As an example, let’s say we have 3 ISBNs with their associated ID numbers:
How can I cluster all of these IDs together, seeing that the first ISBN matches the second by virtue of ID 2878, and the second ISBN is connected to the third by virtue of ID 2879.
@Cosmo72 Can I assume that your list may be “infinitely” long and the associated ISBNs are not physically adjacent to each other? Is it possible to provide a sample dataset?
Thanks for helping out! You are correct that the list may be infinitely long (generally up to about 15,000 lines) and the ISBNs are sometimes, but not always in rows that are adjacent to each other. I will attach a test file. The particular problem I am trying to solve is illustrated in lines 125, 126, 127. In these entries for the book " A House Divided?", you will see that line 125 has the ISBNs 0919666132, 9780919666139, line 126 has the ISBN 0919666132 and line 127 has the ISBN 9780919666139. I need a solution that would capture all of these titles as the same book.
Tnx for sharing a sample file. This is not straight forward. Do you have any idea what the output should look like? You can e.g. create a network graph, to see how isbn and the book_id’s are related. I have not enough knowledge about the configuration of the KNIME Network Nodes. But maybe its is possible to extract the cluster created in these graphs. isbn_network.knwf (126.0 KB)
Wow, that is really cool! I did not know that could be accomplished in KNIME. I will remember it for other projects. But for this one, the output I am looking for is simply a condensed list of titles, with a new column containing the IDs which were included in the collapsed title.
I think this workflow does what you want. The titles were pretty dirty and needed some preprocessing to make them uniform. I haven’t spent much time QAing the workflow or splitting the output into separate columns. I thought I’d get your comments first.

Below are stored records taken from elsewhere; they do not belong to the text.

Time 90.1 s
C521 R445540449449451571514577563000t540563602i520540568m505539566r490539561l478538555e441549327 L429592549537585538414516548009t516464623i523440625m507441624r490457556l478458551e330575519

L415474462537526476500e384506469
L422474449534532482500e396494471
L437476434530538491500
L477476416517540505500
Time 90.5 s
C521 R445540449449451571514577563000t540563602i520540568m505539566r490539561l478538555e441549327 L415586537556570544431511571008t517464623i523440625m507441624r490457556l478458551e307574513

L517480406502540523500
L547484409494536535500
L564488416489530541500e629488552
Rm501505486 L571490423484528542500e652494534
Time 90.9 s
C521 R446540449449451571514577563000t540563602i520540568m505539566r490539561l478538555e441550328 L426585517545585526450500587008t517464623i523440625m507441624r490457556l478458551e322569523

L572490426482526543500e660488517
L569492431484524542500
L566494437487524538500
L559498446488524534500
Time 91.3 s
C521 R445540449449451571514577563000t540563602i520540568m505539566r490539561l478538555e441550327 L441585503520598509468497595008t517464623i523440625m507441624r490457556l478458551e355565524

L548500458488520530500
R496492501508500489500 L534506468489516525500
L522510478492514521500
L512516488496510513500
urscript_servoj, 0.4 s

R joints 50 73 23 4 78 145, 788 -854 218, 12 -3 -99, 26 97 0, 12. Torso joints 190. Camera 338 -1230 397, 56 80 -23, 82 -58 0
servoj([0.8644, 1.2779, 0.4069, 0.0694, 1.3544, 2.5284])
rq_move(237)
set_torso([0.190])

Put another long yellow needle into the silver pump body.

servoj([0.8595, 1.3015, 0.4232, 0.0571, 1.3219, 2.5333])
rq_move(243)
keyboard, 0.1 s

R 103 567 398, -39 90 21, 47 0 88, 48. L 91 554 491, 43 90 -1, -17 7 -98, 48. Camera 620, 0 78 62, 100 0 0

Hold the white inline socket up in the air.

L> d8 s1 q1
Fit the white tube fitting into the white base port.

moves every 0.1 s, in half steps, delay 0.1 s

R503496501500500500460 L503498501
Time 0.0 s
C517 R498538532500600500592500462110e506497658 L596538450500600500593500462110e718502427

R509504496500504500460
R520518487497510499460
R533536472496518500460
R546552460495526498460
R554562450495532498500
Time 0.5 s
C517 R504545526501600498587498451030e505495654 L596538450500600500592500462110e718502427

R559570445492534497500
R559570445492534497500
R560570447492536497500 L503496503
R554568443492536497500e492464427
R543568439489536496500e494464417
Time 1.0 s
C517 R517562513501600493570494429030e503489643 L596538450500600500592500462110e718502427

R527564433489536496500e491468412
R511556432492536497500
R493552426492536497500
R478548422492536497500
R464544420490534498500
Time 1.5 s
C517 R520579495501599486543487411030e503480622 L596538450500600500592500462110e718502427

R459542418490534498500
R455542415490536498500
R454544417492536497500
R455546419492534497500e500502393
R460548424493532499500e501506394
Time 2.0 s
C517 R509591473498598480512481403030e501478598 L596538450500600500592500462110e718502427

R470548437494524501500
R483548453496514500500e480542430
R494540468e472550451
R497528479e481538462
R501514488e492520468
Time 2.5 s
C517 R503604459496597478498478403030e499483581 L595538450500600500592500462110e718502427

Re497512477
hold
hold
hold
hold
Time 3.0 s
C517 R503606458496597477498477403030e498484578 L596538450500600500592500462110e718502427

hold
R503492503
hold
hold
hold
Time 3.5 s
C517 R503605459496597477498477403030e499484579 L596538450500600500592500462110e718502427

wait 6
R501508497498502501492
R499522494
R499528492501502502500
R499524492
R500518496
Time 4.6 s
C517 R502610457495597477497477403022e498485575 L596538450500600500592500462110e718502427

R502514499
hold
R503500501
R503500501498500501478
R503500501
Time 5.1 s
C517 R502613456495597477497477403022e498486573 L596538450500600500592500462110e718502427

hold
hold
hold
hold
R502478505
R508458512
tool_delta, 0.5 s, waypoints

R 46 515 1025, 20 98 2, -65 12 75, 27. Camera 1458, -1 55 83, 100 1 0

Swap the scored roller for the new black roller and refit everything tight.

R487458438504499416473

I made a few changes. A few of the titles had the “remainder” included in the main title. I removed those so the grouping would be consistent. I also added an entry counter so you can see how many times a title appears in the original list.
Thanks for taking the time to work on this. While some aspects of what you present here will be useful for my workflow (and future workflows), it doesn’t address some of the data problems I am trying to overcome. For example, I cannot simply group on title alone, because there are often multiple editions of these titles and I need to treat each edition as a distinct entity. Also, titles are often not entered exactly the same, so a group on title will inevitably miss some that have been entered in a non-standard way. With no field being a good “groupby” candidate, I was hoping to find a solution that was based on the ISBN numbers themselves.
I will keep working on it, but would like to thank you for your generosity in trying to find a solution!
A question: Are the ISBN numbers manually input into your database? If so, they’re as likely to have errors as the book titles.
An obsvervation: Some of your entries have no ISBNs and the secondary identifiers don’t match. See the example below. Unless these are truly different books with the same title, you’ll mever match them with ISBNs alone.
Yes, the ISBNs are enter by humans, and yes they sometimes contain mistakes. You are correct in observing that ISBN matching will not be able to match all the titles. This is an only component of a much larger workflow that takes into consideration other match keys that are generated from the data (i.e. title, author date, etc.). The matching is done in sequences, each time collapsing the list, until no more matches can be made.